Understanding Data Mining and Business Intelligence
To get started with this we need to define these two terms. Data mining is the act of trawling through historical data with the aim of finding patterns that might be useful in the future. Business intelligence is concerned with looking at historical and current data to diagnose and describe. Diagnosis for example might mean drilling down into last month’s sales data to see why certain products didn’t perform as expected. Description on the other hand is simply a report on status, such as can be seen on a key performance indicator (KPI) dashboard. And so business intelligence is largely concerned with looking in the rear-view mirror, whereas data mining is used to predict future behaviors.

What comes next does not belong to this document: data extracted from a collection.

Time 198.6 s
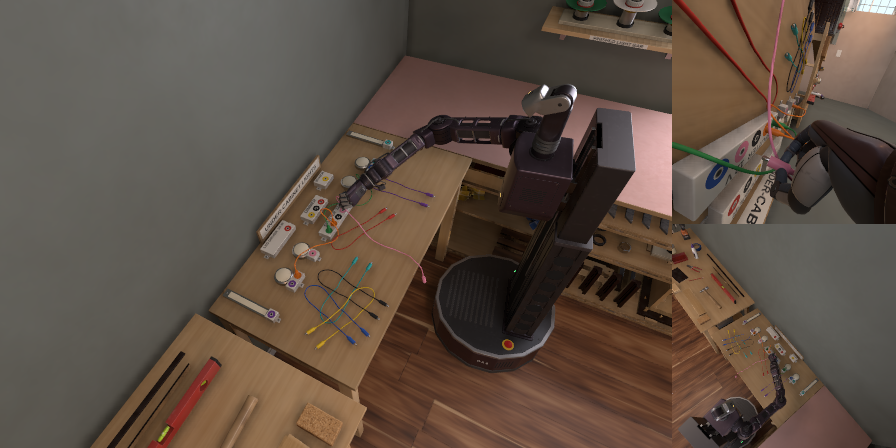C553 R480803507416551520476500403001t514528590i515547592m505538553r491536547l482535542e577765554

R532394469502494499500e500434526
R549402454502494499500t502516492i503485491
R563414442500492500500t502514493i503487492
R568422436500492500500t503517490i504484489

The Holy Grail is to unite data mining and business intelligence into one. There are many applications. A sales rep might look at the order history of a customer – this is business intelligence. But she or he might also want to look at the likelihood of the customer buying a new product offering – this would come from data mining, and specifically trying to predict customers for a product based on who has purchased it previously.
Data Mining
Data mining takes several forms. Classification is used to classify a variable we are interested in. In the above example we are interested in the interest a customer may show in a product – the classes would be ‘interested’ or ‘not interested’. We might want to predict the best bundle of products to sell to a customer (as Amazon does) – this would also come from data mining, identifying the profiles of customers who have purchased a given bundle before.
The next type of data mining is called regression. This is when we try to predict a number – instead of a category, as in classification. And so if we give customers credit we may want to predict the best credit limit to give a customer – an amount specified as a number. As before we mine our databases to establish customer profiles and the credit limits that have been successful.
Clustering is the next type of data mining, and here we just let the data mining algorithms loose to find groups that share common properties. This is often used in marketing when deciding who to target in a new promotion. This saves money, because fewer people are targeted, reduced the nuisance factor, and increases lift – the percentage of people who respond positively.
Finally there is association mining where we look for things that are associated with each other. The classic application of this is market basket analysis, where we look for items that customers tend to purchase together. If people usually buy bread when they buy milk, it might make sense to place these items near to each other.
Business Intelligence
The tools of business intelligence have traditionally been the data warehouse and/or online analytical processing (OLAP) databases. These are used to make reporting and querying historical data easier and more flexible. However there is now a new generation of business intelligence tools that use highly compressed in-memory databases. A modestly powered laptop can now perform the sort of analysis that once needed a large data warehouse.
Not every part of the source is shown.